Когда Урдекен вернулся в Бордери, он увидел Жаклину во дворе: она прощалась с кошками. На ферме их всегда было множество, точно даже не знали, сколько именно — двенадцать, пятнадцать, двадцать, — ибо они котились где-то под соломой и после исчезновения на некоторое время появлялись в сопровождении выводка из пяти-шести детенышей. Затем она подошла к конурам Императора и Душегуба, двух собак, стороживших стадо, но они ненавидели ее и заворчали.
Несмотря на это прощание с животными, обед прошел как всегда. Хозяин ел и разговаривал в обычном для него тоне. А когда наступил вечер, никаких разговоров об уходе уже не было. Все отправились спать, а замолкшую ферму окутал мрак.

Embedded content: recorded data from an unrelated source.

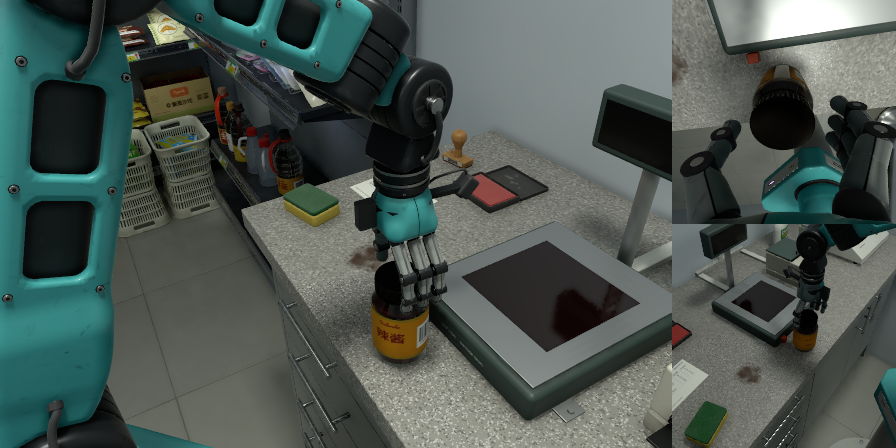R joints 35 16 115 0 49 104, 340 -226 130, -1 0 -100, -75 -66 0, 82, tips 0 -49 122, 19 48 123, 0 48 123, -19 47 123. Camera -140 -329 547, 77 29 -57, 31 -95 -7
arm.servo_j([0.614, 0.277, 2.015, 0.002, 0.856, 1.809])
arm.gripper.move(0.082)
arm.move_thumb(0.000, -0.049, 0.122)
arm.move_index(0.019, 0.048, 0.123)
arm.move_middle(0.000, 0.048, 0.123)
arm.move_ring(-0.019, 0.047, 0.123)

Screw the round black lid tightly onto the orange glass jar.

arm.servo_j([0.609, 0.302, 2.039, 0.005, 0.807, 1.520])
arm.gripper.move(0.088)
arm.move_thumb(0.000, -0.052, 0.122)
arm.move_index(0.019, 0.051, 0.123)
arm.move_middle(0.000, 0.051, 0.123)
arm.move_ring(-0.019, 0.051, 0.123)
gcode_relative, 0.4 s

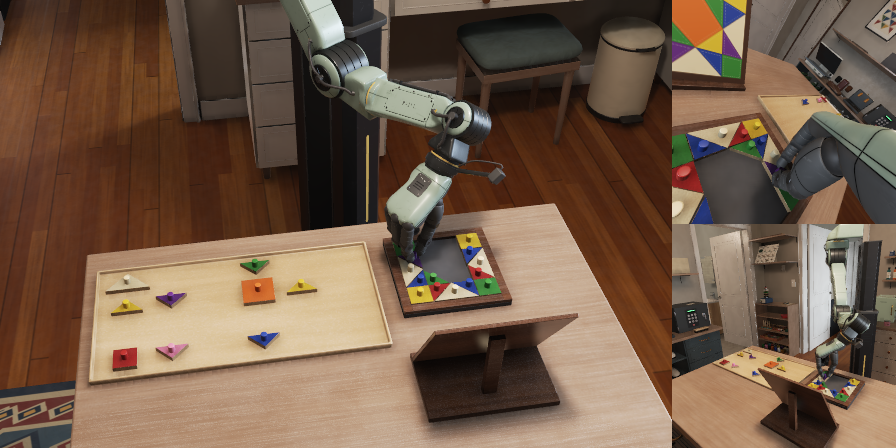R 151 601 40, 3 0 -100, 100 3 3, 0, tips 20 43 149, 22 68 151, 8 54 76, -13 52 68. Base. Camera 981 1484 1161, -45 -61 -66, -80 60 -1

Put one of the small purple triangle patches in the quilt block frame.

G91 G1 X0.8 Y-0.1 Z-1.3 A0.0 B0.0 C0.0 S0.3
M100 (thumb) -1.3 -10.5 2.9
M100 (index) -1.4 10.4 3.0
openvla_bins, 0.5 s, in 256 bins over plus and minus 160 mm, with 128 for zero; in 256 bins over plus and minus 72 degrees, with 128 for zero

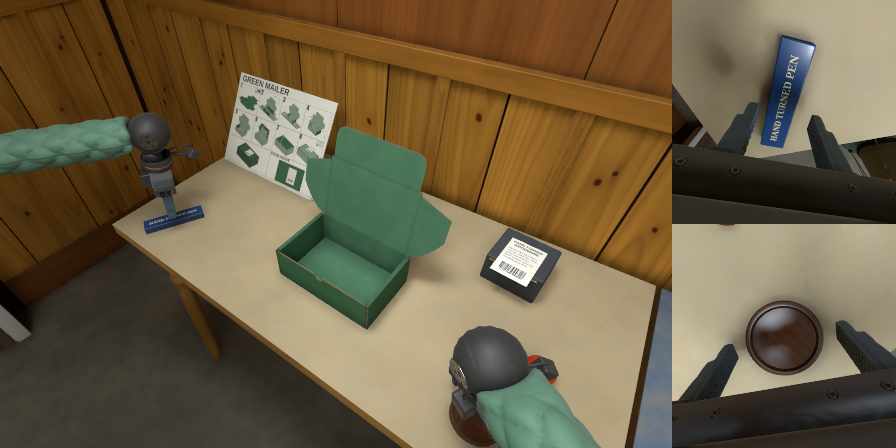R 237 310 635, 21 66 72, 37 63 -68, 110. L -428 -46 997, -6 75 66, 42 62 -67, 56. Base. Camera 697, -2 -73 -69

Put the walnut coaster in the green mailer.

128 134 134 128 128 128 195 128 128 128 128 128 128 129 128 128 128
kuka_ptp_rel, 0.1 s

В ту же ночь Жаклина легла в спальне покойной г-жи Урдекен. Это была прекрасная комната с большой кроватью, стоявшей в глубине алькова, затянутого красной материей. В ней находился также гардероб, маленький столик и вольтеровское кресло. А над небольшим бюро из красного дерева за стеклянными рамками сверкали медали, полученные фермером на сельскохозяйственных выставках. Взобравшись в одной рубашке на супружескую постель, вытянувшись на ней и широко раскинув руки и ноги, чтобы взять Урдекена целиком, Жаклина засмеялась своим воркующим смехом горлицы.
На следующий день она снова начала ластиться к Жану, но тот отпихнул ее. Раз дело принимало серьезный оборот, продолжать прежнее было бы нечестно, он решительно этого не хотел.
Несколько дней спустя Жан вечером возвращался пешком из Клуа. В двух километрах от Рони он заметил впереди крестьянскую повозку, которая ему показалась странной. Она была, по-видимому, пуста, на козлах не было никого, и лошадь, предоставленная самой себе, брела легкой рысцой в свою конюшню. Парень догнал ее и, остановив, заглянул в повозку: в ней лежал старик лет шестидесяти, толстый, маленького роста; он запрокинулся назад, и лицо его было багрового, почти черного цвета.